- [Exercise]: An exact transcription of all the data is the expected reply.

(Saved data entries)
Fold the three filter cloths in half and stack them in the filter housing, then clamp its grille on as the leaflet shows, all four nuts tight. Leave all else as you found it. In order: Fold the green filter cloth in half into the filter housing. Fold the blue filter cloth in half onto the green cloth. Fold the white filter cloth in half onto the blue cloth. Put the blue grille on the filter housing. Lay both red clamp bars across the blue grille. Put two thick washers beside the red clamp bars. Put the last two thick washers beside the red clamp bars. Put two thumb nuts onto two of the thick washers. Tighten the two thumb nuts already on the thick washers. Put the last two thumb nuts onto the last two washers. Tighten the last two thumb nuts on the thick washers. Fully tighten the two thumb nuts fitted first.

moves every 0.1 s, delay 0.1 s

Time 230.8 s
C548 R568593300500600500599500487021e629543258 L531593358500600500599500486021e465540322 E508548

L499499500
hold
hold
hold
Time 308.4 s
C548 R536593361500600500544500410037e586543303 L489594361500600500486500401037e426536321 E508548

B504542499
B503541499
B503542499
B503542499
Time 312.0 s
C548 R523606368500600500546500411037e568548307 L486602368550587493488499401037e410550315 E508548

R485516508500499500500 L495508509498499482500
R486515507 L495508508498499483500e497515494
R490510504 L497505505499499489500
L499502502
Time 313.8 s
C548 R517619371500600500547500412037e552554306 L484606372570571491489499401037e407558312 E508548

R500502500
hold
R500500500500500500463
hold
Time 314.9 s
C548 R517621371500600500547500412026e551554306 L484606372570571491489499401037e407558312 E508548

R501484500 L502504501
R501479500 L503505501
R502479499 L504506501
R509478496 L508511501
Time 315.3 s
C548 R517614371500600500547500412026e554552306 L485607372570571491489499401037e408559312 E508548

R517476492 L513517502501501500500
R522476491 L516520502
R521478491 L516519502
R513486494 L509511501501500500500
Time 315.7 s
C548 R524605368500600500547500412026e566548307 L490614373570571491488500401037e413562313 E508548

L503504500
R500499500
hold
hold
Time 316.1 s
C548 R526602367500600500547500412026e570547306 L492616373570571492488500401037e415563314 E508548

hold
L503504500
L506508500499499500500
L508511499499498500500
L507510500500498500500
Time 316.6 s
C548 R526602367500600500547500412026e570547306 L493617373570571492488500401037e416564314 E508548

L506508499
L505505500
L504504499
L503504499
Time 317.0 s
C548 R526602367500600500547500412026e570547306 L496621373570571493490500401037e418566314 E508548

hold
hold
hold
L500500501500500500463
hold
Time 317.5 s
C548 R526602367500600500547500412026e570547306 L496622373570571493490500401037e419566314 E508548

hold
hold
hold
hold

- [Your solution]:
Fold the three filter cloths in half and stack them in the filter housing, then clamp its grille on as the leaflet shows, all four nuts tight. Leave all else as you found it. In order: Fold the green filter cloth in half into the filter housing. Fold the blue filter cloth in half onto the green cloth. Fold the white filter cloth in half onto the blue cloth. Put the blue grille on the filter housing. Lay both red clamp bars across the blue grille. Put two thick washers beside the red clamp bars. Put the last two thick washers beside the red clamp bars. Put two thumb nuts onto two of the thick washers. Tighten the two thumb nuts already on the thick washers. Put the last two thumb nuts onto the last two washers. Tighten the last two thumb nuts on the thick washers. Fully tighten the two thumb nuts fitted first.

moves every 0.1 s, delay 0.1 s

Time 230.8 s
C548 R568593300500600500599500487021e629543258 L531593358500600500599500486021e465540322 E508548

L499499500
hold
hold
hold
Time 308.4 s
C548 R536593361500600500544500410037e586543303 L489594361500600500486500401037e426536321 E508548

B504542499
B503541499
B503542499
B503542499
Time 312.0 s
C548 R523606368500600500546500411037e568548307 L486602368550587493488499401037e410550315 E508548

R485516508500499500500 L495508509498499482500
R486515507 L495508508498499483500e497515494
R490510504 L497505505499499489500
L499502502
Time 313.8 s
C548 R517619371500600500547500412037e552554306 L484606372570571491489499401037e407558312 E508548

R500502500
hold
R500500500500500500463
hold
Time 314.9 s
C548 R517621371500600500547500412026e551554306 L484606372570571491489499401037e407558312 E508548

R501484500 L502504501
R501479500 L503505501
R502479499 L504506501
R509478496 L508511501
Time 315.3 s
C548 R517614371500600500547500412026e554552306 L485607372570571491489499401037e408559312 E508548

R517476492 L513517502501501500500
R522476491 L516520502
R521478491 L516519502
R513486494 L509511501501500500500
Time 315.7 s
C548 R524605368500600500547500412026e566548307 L490614373570571491488500401037e413562313 E508548

L503504500
R500499500
hold
hold
Time 316.1 s
C548 R526602367500600500547500412026e570547306 L492616373570571492488500401037e415563314 E508548

hold
L503504500
L506508500499499500500
L508511499499498500500
L507510500500498500500
Time 316.6 s
C548 R526602367500600500547500412026e570547306 L493617373570571492488500401037e416564314 E508548

L506508499
L505505500
L504504499
L503504499
Time 317.0 s
C548 R526602367500600500547500412026e570547306 L496621373570571493490500401037e418566314 E508548

hold
hold
hold
L500500501500500500463
hold
Time 317.5 s
C548 R526602367500600500547500412026e570547306 L496622373570571493490500401037e419566314 E508548

hold
hold
hold
hold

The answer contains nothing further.